La comunità internazionale sta anche esplorando attivamente progetti di cooperazione per promuovere la gestione globale delle risorse forestali tra i Paesi. La Fao, l’International Union for Conservation of Nature, l’Unep e altre agenzie internazionali hanno collaborato allo sviluppo del progetto dell’Area di protezione integrata dell’Amazzonia, che coinvolge nove Paesi e regioni.
Il progetto promuove una supervisione efficace e coordinata della riserva amazzonica, e aiuta a ridurre l’impatto del cambiamento climatico su quella zona ecologica e migliora la resistenza dei residenti ai cambiamenti ambientali.

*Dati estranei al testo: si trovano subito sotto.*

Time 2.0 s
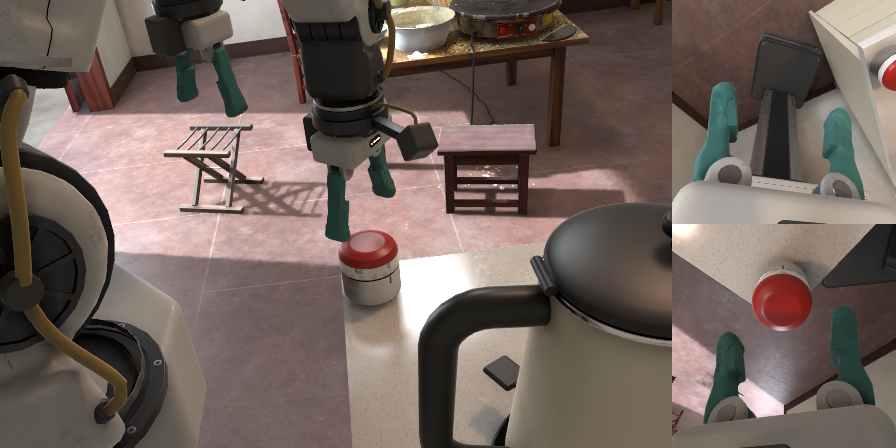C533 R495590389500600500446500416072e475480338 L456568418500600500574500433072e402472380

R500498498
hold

L’Agenzia per lo sviluppo dell’Unione africana (Auda-Nepad), il World Resources Institute, la Banca mondiale e altre istituzioni hanno lanciato congiuntamente il Piano di ripristino del paesaggio forestale africano, che è inteso a restituire 100 milioni di ettari di foreste in Africa entro il 2030, al fine di migliorare la sicurezza alimentare, migliorare l’adattabilità dei Paesi ai cambiamenti climatici e Per sradicare la povertà rurale: a tal piano stanno partecipando più di venti governi africani e partner tecnici e finanziari.
La morale è che dobbiamo smettere di comportarci come i governi brasiliani di anni fa. A causa della mancanza di loro consapevolezza ambientale, sin dagli anni Settanta, quegli esecutivi brasiliani hanno distrutto foreste e bonificato terre desolate nella regione amazzonica, costruendo reti stradali e sviluppando vigorosamente l’agricoltura e l’allevamento.
Dalla deforestazione illegale agli incendi boschivi, dall’edificazione di dighe alla costruzione di miniere, dalla deforestazione all’invasione diretta dei territori indigeni: tutto ciò ha causato danni senza precedenti alle foreste e alle aree protette amazzoniche.
Negli ultimi anni, l’area delle foreste pluviali tropicali è diminuita a un ritmo allarmante. In media, una foresta delle dimensioni di un campo da calcio scompare lì ogni 8 secondi.
C’è ancora molta strada da fare perché le foreste e gli esseri umani possano coesistere in modo più armonioso.